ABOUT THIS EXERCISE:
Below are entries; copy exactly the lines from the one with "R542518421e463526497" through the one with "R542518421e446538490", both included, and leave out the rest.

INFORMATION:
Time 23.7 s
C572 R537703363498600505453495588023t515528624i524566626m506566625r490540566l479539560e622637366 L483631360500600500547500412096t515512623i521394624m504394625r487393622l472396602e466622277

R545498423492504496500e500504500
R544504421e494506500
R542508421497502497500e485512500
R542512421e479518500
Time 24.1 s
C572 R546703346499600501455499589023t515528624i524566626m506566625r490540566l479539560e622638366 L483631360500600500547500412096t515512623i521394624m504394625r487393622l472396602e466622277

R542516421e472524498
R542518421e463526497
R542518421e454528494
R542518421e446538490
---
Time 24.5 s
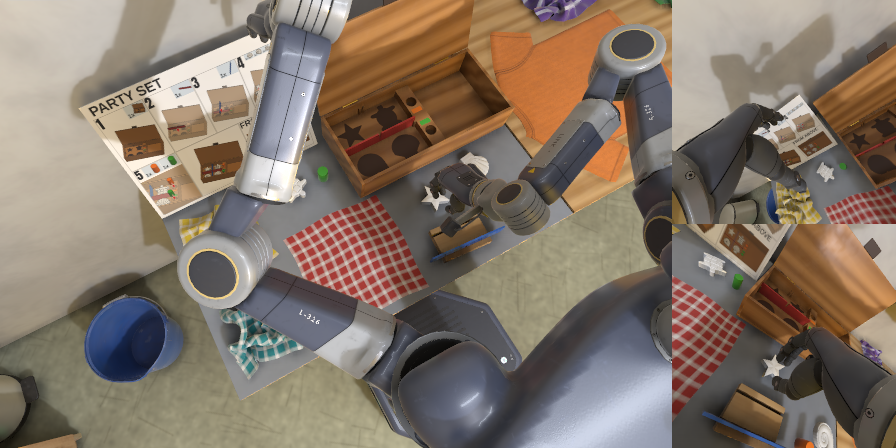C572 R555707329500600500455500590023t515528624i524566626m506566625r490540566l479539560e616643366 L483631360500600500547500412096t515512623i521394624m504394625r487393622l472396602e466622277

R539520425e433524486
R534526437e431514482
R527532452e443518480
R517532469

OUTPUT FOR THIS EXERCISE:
R542518421e463526497
R542518421e454528494
R542518421e446538490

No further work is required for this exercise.